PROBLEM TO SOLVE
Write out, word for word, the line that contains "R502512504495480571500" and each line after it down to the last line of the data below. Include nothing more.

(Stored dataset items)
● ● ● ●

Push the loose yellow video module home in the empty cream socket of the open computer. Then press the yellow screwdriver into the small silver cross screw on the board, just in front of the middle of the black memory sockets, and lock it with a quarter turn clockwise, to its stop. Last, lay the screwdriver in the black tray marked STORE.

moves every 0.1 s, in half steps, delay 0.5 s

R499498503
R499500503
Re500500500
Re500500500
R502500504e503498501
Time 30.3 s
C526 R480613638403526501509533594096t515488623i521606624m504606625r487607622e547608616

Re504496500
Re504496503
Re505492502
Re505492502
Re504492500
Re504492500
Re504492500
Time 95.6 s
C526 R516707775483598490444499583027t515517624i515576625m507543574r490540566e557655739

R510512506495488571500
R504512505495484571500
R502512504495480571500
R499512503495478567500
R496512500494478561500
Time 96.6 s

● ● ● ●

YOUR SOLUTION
R502512504495480571500
R499512503495478567500
R496512500494478561500
Time 96.6 s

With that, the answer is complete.